SORCA: BCV diz que não está obrigado a qualquer acordo prévio com quem quer que seja

14/05/2019 23:56 - Modificado em 14/05/2019 23:56

Respondendo a um pedido de reação do Notícias do Norte  sobre o facto das seguradoras  alegarem que as suas propostas não foram absorvidas pelo regulador nas  alterações ao Regime do Seguro Obrigatório de Responsabilidade Civil Automóvel (SORCA), recebemos da assessoria de imprensa do BVC o seguinte comunicado  que transcrevemos na integra.

“O Banco de Cabo Verde (BCV), na qualidade de regulador e supervisor do sistema financeiro no país, tem a responsabilidade e a prerrogativa legais da regulamentação do setor segurador. A aprovação do regulamento tarifário é uma competência exclusiva do Banco Central, não estando esta instituição obrigada a qualquer acordo prévio com quem quer que seja.

Esta competência é exercida com base na observância da necessidade de preservação do equilíbrio entre as seguradoras e os tomadores de seguros, e de conciliação dos diversos interesses dos agentes participantes no referido setor. Nesta conformidade, o BCV submeteu à consulta pública uma proposta de regulamentação do tarifário do Seguro Obrigatório de Responsabilidade Civil Automóvel (SORCA 2  ).

Na sequência das reuniões de concertação havidas com os representantes das seguradoras, o Grupo de Trabalho propôs a introdução de novos ajustamentos à proposta metodológica inicial de cálculo do prémio de equilíbrio, daí resultando um novo tarifário que inclui novas categorias de veículos.

As alterações e as melhorias introduzidas pelo projeto de regulamentação da tarifa destacam a segregação de algumas categorias de veículos, com níveis de riscos díspares (autonomização dos táxis enquanto um novo grupo), bem como a criação de novas categorias e grupos tarifários, como forma de adaptar-se à realidade da frota automóvel existente e às melhores práticas internacionais.

O BCV ao analisar a proposta e também a contraproposta das seguradoras, teve em linha de conta a razoabilidade dos agravamentos dos prémios entre as várias categorias, mediante o princípio consagrado de socialização do risco.

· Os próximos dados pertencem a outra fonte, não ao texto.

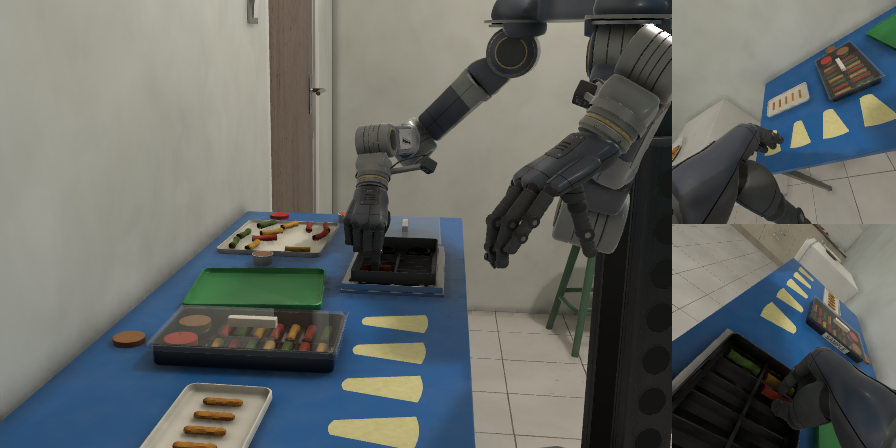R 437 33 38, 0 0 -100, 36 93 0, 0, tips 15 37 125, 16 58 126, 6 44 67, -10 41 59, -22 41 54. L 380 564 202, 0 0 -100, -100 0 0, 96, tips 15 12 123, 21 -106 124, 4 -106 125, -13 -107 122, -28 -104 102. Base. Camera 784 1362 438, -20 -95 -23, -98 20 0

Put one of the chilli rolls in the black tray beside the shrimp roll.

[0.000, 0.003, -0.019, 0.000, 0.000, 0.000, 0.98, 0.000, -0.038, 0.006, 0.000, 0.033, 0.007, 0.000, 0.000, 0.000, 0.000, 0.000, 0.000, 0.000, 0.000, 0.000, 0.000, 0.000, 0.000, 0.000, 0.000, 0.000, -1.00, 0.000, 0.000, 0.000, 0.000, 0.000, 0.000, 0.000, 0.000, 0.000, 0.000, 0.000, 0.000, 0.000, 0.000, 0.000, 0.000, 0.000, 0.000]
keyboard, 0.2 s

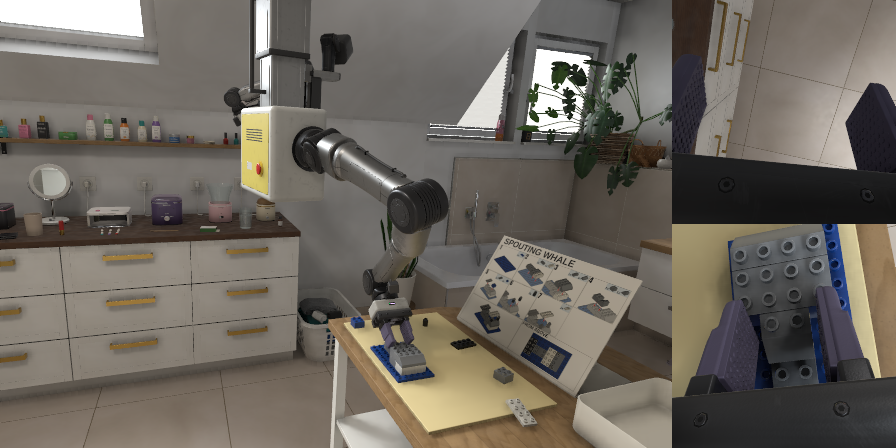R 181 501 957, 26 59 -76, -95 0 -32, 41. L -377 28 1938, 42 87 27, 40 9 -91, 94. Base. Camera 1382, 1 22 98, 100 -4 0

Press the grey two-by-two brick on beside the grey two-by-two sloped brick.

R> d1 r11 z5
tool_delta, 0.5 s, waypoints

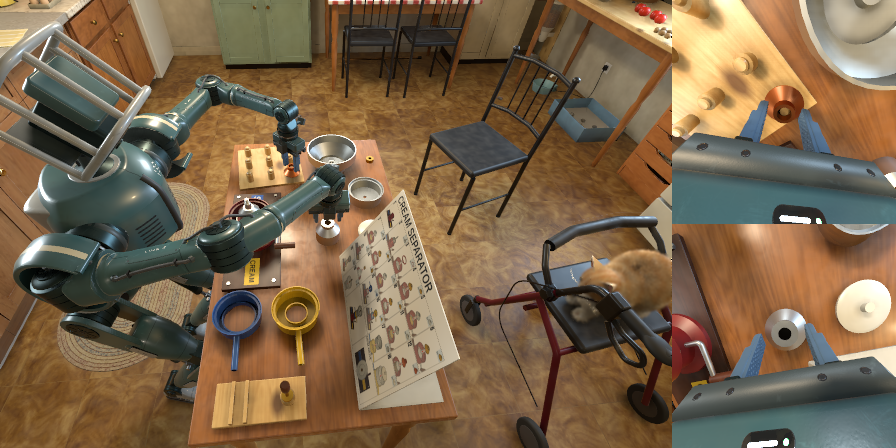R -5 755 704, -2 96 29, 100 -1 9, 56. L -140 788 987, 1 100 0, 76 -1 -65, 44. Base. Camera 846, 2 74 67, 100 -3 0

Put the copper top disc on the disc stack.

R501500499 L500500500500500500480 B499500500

Pelo acima exposto, entende o BCV que o tarifário ora aprovado, tal como anunciado em Comunicado, visa conciliar os interesses dos tomadores de seguro e das seguradoras, tendo em conta o necessário equilíbrio entre a sustentabilidade do setor segurador e o prémio comercial a cargo do tomador de seguro.

Por último, mas não menos importante, é de se realçar os ganhos da nova legislação em termos de cobertura, em relação ao consumidor/segurado/tomador do seguro, que ficará melhor protegido, nomeadamente com o aumento da retribuição base, que o projeto de diploma fixa em 50.000 CVE face aos 9.000 CVE ainda em vigor, sem contudo pôr em causa a sustentabilidade do setor.”